Fifty years on air: The Today programme's Ceri Thomas looks back and forward

Has it become more difficult to get access to senior figures in politics and business in recent years?

It hasn’t. It’s been a common assumption for years that the pulling power of Today was bound to wane as choice and competition increased, but there’s absolutely no sign of that happening as a general trend. Some senior politicians and some chief executives are reluctant to talk to us, but that’s always been the case. And if you set those individuals aside, what’s really striking is that the programme remains as capable of drawing the big names as it was 10 or 15 years ago. In the case of business, I’d go further and say that we actually get bigger names, and more of them.

Is the presenting style on Today – the kind of tough belligerence typified by John Humphrys – still effective in an age of political spin? Or is it morenecessary than ever?
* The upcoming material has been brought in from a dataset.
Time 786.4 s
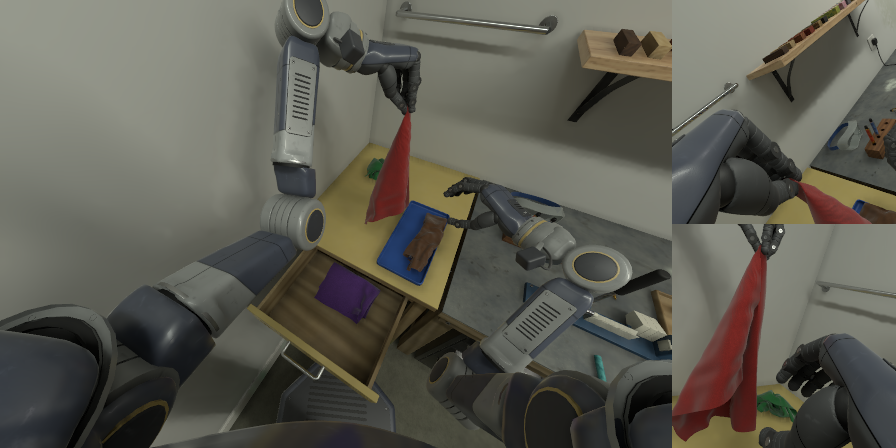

I’m aware of the risk of inviting public ridicule when I say this, but the house style of Today isn’t confrontational. Very few of the interviews we do fall into that category. They might be the ones that stick in the memory, they might cause some minor controversy, but in percentage terms, aggressive interviews are a small part of the programme – and that has to be the right approach. Whether we’re dealing with politicians or anyone else, the important thing is that we use the technique that seems to us to stand the best chance of getting something out of the conversation. Sometimes that will be tough and confrontational; mostly it won’t. If we relied solely on any single approach, we’d fail.

Does Today try to set the news agenda or is it more about following the news leads from elsewhere?

You’ve offered me a false choice: we do both – and we’re not alone in that. In the end, whether or not we set the news agenda is for others to decide. If we do our job well, and break stories that live on beyond the programme, that’s testament to the quality of our journalism. If our only aim was to set the news agenda, it would be a fairly stupid ambition.

How has the Hutton report changed the way Today conducts its journalism?

I think Hutton reinforced more than it fundamentally changed. The programme went through the fire and some of its values and processes probably came out with a harder edge, but our journalism was always based on core BBC values – objectivity, impartiality, accuracy, and so on – and it still is.

Has it become less scoop-driven since Hutton?


How much of the programme is sourced from its own original journalism? And how important is this?

Impossible to put a figure on this, but you’d need to look at original journalism in the round. It doesn’t come only from our reporters, although they’re important. A lot of the rather less-heralded originality on the programme pops out of the heads of producers who, day in and day out, come up with ideas and treatments that make the programme what it is. If you include them in the tally, the proportion of original journalism is very high indeed.

John Humphrys has become the current longest-running presenter. If and when he were to leave, how would Today go about filling the gap, especially when he and his style of presenting have become so associated with the programme for its listeners?

Despite John’s close association with God, in the end it’s more a question of when, rather than if, he leaves. And when the dreaded moment arrives – what can I say? – our plan will be to face it with fortitude and, in our cunning and sophisticated way, to find not just any old presenter, but a fairly good one to take his place. I hope this doesn’t give away too much of our thinking.

How do you see Today’s strategy for the future in the light of possible direct competition from Channel 4 Radio and indirectly from other news platforms/sources?

The job in hand is to define what a modern Today programme sounds like – to find a tone of voice and a news agenda that are authentically Today but absolutely contemporary at the same time. That’s really what the last few years have been about – and it’s work that will have to continue regardless of whatever fresh competition or new platforms we face.